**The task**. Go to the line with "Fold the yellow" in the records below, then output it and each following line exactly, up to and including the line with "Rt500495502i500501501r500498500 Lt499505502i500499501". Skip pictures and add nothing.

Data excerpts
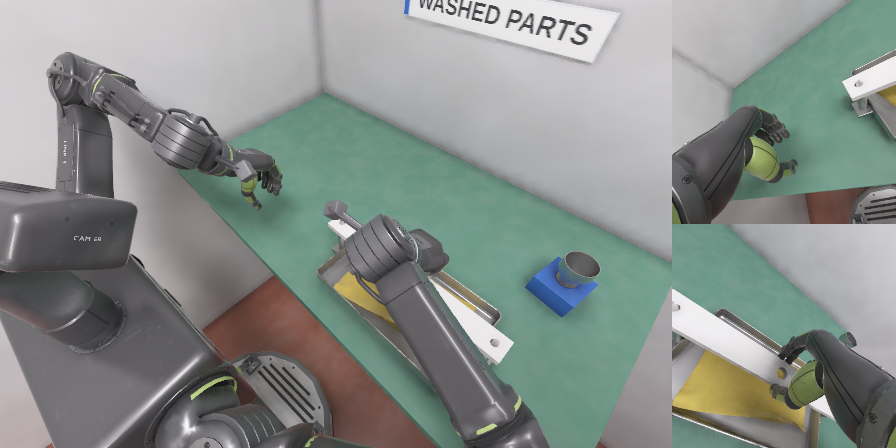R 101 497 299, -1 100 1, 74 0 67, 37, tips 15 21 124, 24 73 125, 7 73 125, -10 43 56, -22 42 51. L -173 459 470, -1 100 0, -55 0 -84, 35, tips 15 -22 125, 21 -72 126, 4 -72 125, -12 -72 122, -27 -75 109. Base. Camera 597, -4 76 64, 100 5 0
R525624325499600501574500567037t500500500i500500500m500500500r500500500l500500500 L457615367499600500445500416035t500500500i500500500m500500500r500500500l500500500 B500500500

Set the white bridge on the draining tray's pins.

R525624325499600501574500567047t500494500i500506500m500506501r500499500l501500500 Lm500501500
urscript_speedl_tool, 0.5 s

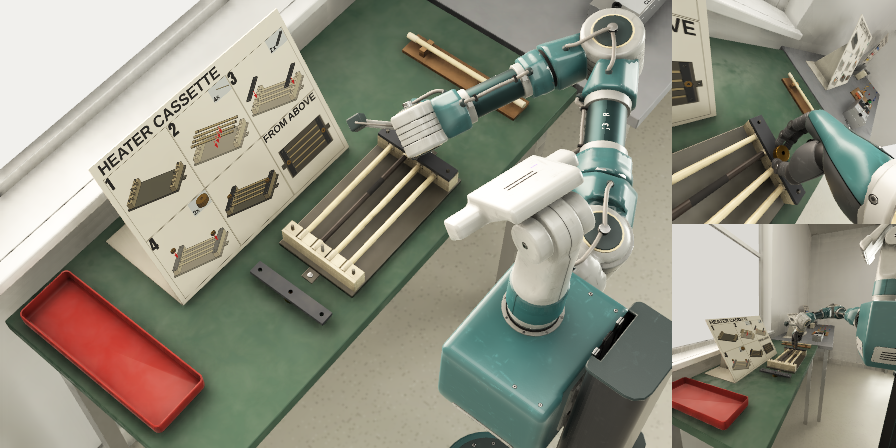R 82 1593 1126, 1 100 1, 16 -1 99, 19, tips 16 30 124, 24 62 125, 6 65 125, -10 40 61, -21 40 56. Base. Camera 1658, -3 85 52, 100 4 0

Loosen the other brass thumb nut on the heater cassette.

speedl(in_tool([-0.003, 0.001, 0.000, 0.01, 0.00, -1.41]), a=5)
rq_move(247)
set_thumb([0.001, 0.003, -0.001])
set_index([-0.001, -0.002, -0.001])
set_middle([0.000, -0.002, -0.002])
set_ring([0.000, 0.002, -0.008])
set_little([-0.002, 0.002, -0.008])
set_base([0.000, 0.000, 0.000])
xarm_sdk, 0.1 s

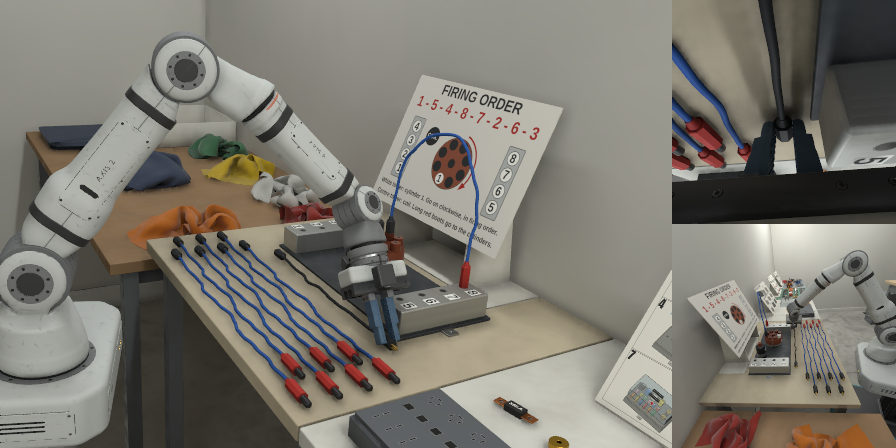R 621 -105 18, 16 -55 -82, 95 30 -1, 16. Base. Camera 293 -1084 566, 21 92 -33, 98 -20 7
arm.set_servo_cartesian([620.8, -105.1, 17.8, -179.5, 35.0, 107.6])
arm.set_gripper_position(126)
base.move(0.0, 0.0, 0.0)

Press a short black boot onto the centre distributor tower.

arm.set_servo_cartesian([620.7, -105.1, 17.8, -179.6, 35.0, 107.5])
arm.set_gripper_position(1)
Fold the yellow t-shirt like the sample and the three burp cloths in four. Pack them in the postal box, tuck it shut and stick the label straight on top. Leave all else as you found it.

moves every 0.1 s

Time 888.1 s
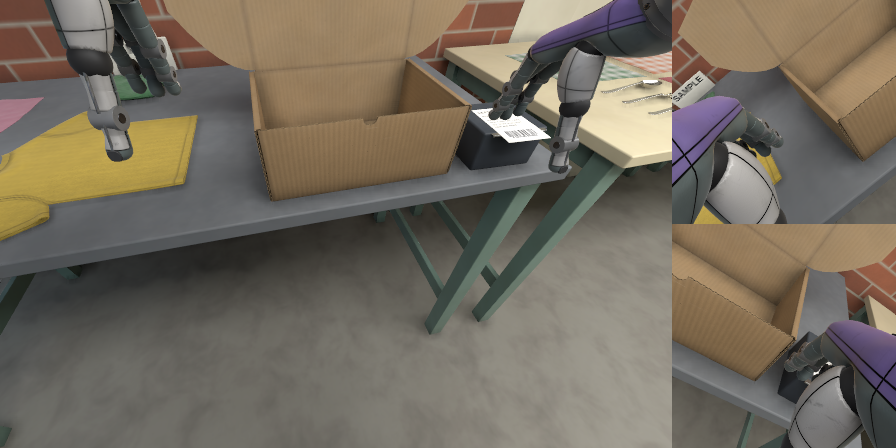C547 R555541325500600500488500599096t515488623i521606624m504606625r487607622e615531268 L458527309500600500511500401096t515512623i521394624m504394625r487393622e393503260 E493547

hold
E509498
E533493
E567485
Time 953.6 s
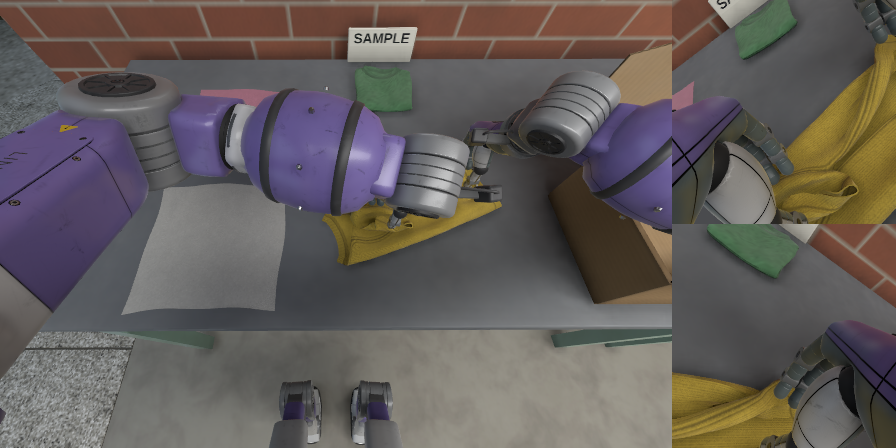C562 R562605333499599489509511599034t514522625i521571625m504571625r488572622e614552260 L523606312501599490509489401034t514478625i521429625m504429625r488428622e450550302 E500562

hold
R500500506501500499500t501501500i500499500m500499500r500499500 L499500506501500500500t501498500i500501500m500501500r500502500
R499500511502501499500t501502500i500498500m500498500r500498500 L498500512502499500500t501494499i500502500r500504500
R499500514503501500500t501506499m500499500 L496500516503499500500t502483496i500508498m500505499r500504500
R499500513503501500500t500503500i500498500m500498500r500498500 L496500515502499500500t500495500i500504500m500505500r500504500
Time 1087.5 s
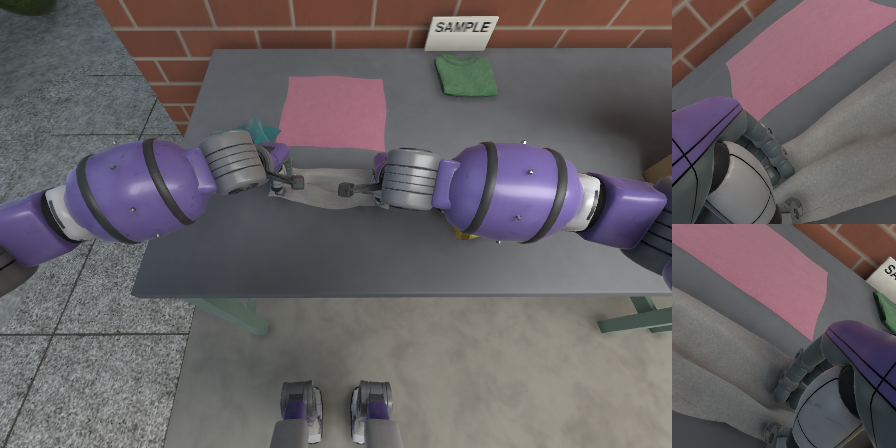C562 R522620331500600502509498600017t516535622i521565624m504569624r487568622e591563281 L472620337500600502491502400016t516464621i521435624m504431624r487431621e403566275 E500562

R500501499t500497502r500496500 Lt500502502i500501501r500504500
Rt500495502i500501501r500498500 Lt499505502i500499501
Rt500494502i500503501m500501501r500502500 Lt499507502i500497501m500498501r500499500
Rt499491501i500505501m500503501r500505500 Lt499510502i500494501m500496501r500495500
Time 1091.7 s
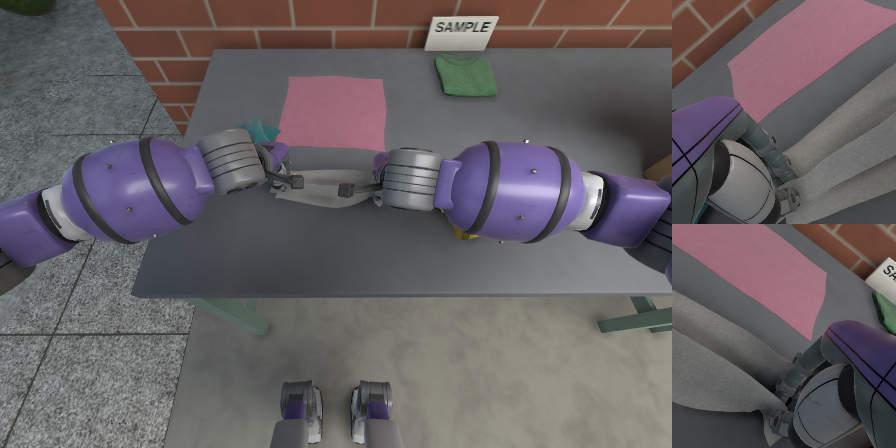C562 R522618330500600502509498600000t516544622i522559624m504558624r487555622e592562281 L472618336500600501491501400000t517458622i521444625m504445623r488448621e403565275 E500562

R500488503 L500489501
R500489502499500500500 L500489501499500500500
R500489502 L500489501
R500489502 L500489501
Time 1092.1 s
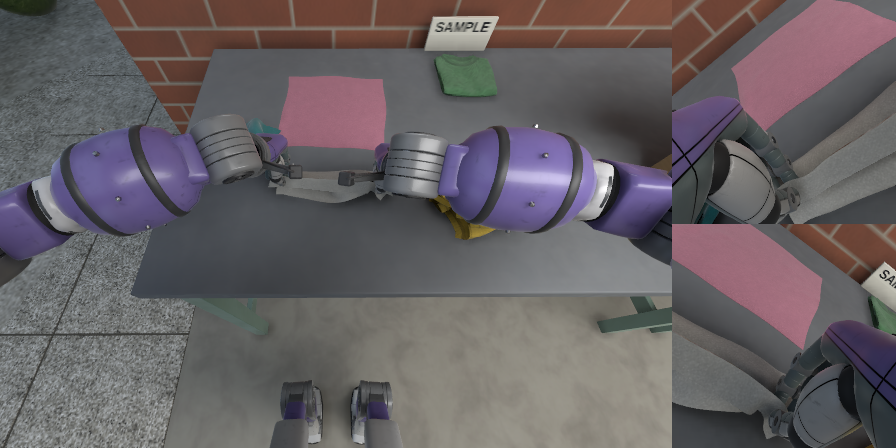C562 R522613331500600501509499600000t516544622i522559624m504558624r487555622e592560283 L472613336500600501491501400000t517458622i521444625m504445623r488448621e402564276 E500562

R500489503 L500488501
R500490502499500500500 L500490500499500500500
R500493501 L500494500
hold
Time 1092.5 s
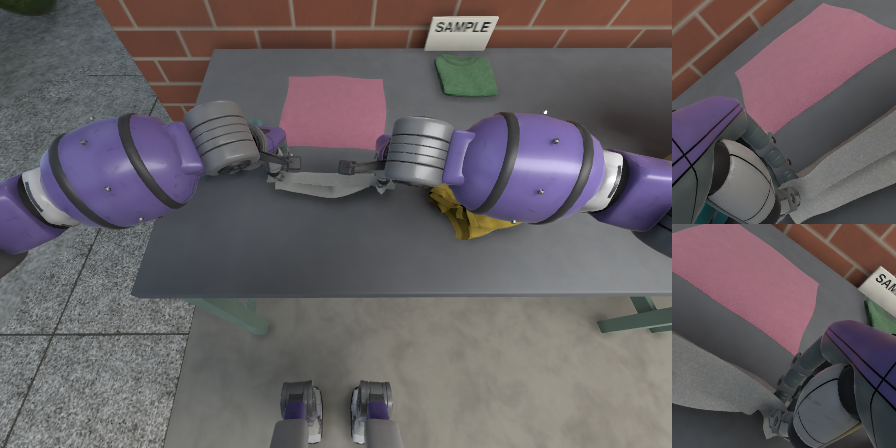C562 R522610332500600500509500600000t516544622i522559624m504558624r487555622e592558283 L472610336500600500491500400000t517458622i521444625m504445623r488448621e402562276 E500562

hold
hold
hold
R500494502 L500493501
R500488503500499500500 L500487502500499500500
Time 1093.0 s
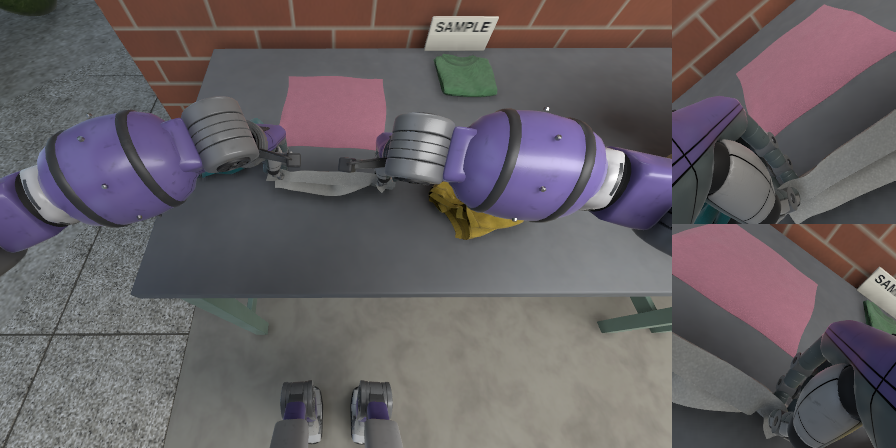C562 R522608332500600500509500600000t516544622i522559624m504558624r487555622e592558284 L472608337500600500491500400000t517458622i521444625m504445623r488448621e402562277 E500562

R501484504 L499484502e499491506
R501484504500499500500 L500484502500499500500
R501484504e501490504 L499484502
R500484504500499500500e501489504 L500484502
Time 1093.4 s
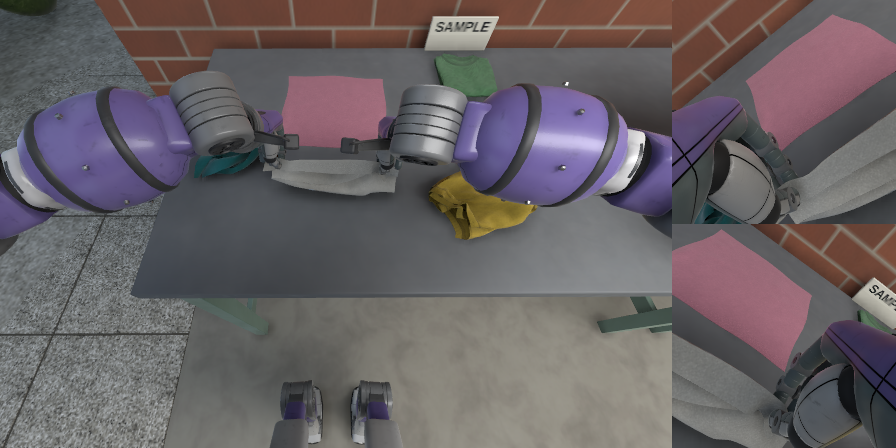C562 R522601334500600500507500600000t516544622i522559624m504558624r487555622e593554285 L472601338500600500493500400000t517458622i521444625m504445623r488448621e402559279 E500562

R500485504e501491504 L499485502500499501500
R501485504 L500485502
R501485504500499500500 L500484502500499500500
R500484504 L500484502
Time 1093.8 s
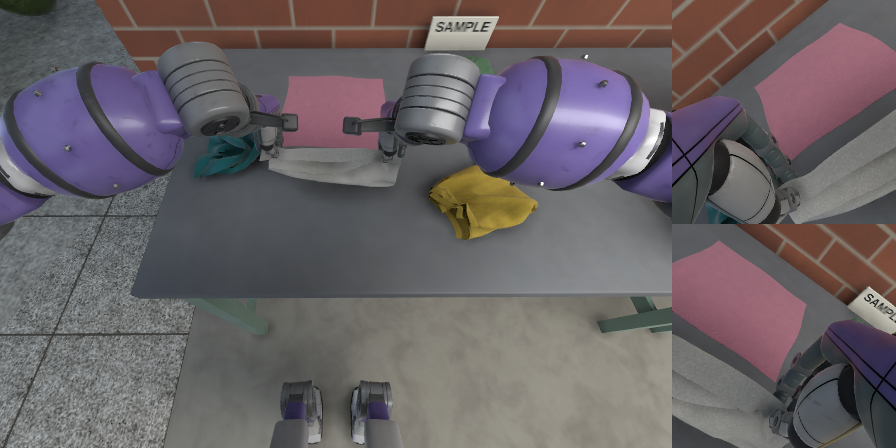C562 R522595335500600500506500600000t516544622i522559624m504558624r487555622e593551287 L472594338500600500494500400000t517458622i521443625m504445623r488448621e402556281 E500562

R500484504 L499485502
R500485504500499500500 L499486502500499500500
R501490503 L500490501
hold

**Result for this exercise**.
Fold the yellow t-shirt like the sample and the three burp cloths in four. Pack them in the postal box, tuck it shut and stick the label straight on top. Leave all else as you found it.

moves every 0.1 s

Time 888.1 s
C547 R555541325500600500488500599096t515488623i521606624m504606625r487607622e615531268 L458527309500600500511500401096t515512623i521394624m504394625r487393622e393503260 E493547

hold
E509498
E533493
E567485
Time 953.6 s
C562 R562605333499599489509511599034t514522625i521571625m504571625r488572622e614552260 L523606312501599490509489401034t514478625i521429625m504429625r488428622e450550302 E500562

hold
R500500506501500499500t501501500i500499500m500499500r500499500 L499500506501500500500t501498500i500501500m500501500r500502500
R499500511502501499500t501502500i500498500m500498500r500498500 L498500512502499500500t501494499i500502500r500504500
R499500514503501500500t501506499m500499500 L496500516503499500500t502483496i500508498m500505499r500504500
R499500513503501500500t500503500i500498500m500498500r500498500 L496500515502499500500t500495500i500504500m500505500r500504500
Time 1087.5 s
C562 R522620331500600502509498600017t516535622i521565624m504569624r487568622e591563281 L472620337500600502491502400016t516464621i521435624m504431624r487431621e403566275 E500562

R500501499t500497502r500496500 Lt500502502i500501501r500504500
Rt500495502i500501501r500498500 Lt499505502i500499501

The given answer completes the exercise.